Why the distinction between capital and revenue is considered to be vital importance or Difference between capital and revenue expenditure
IMPORTANCE OF DISTINCTION BETWEEN CAPITAL AND REVENUE :-
While calculating the taxable income one must know the difference the revenue and capital. If he does not know then he cannot calculate the real taxable income due to the following reasons :
1. Income tax is imposed on revenue receipts.
2. Income tax is not levied on capital receipts.
3. When we want to determine the profits of a business or profession it is the revenue expenditure, which is deducted from the trading receipts.
4. Deduction from capital receipts is not allowed. Keeping in view the above reasons one person must be capable to distinguish between revenue and capital expenditure and the he should determine the profits of the business. Sometimes it becomes very difficult to know that the particular receipt is a capital receipt or revenue receipt. However some tests are applied for this purpose which may guide to know the facts.
Following are the important tests which may be applied to know the difference.
1. Purchase Of Fixed Asset or Floating Asset Purchase :-
When money is paid to purchase in asset, we have to decide that it is a fixed asset or floating asset. If the money is paid on the purchase of fixed asset, it is an expenditure of capital revenue.
Example 1 : Miss. Sophie purchases the building and machinery for sugar factory. It is an expenditure of capital nature, because building and machinery is a fixed asset. On the other hand money is spent on floating nature it will be called revenue expenditure.
Example 2 : Miss. Sophie purchases the sugar-cane raw material for her factory. It is revenue expenditure and it will be deducted from the sale of business.

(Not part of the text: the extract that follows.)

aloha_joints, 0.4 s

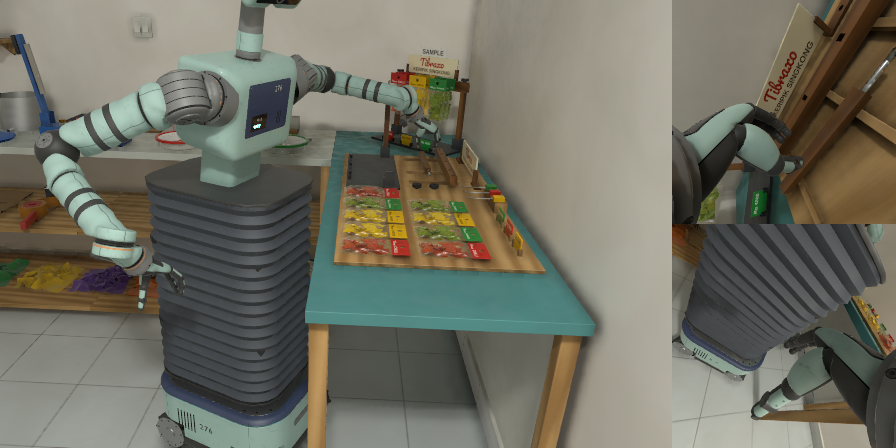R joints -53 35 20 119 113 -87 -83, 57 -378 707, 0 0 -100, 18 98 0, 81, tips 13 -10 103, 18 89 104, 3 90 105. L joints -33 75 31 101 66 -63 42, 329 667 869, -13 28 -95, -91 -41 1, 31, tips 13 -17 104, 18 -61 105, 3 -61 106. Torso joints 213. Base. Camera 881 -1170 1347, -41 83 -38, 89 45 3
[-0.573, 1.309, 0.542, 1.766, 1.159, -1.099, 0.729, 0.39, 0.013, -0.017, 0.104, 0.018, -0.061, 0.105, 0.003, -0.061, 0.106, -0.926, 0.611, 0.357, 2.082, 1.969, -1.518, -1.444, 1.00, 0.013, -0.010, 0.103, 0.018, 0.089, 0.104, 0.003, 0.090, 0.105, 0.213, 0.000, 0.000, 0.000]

2. Expenditure On Opening Business :-
While establishing the new business all the expenses are called capital expenditure.
1. Purchase of land
2. Construction of building
3. purchase of machinery
4. Fee paid the manager
5. Govt. fee paid to the obtain the license etc.
Note : When the fee is paid for the renewal of license it will be treated as revenue expenditure.
Any how the initial expenditures are included in the capital expenditure.
3. Business Extension :-
If a businessman spends money to expand the volume of business, such expenditure will be called capital expenditure.
Example : National bank limited opens new branches to extend the volume of business, it will be considered as the capital expenditure. On the other hand National bank spends the money on the repair of buildings, it will be a revenue expenditure.
4. Period Of Benefit :-
When we want to determine the nature of expenditure we also calculate the period of benefit.
a) If expenditure gives a continuous benefit to the business. It will be called capital expenditure.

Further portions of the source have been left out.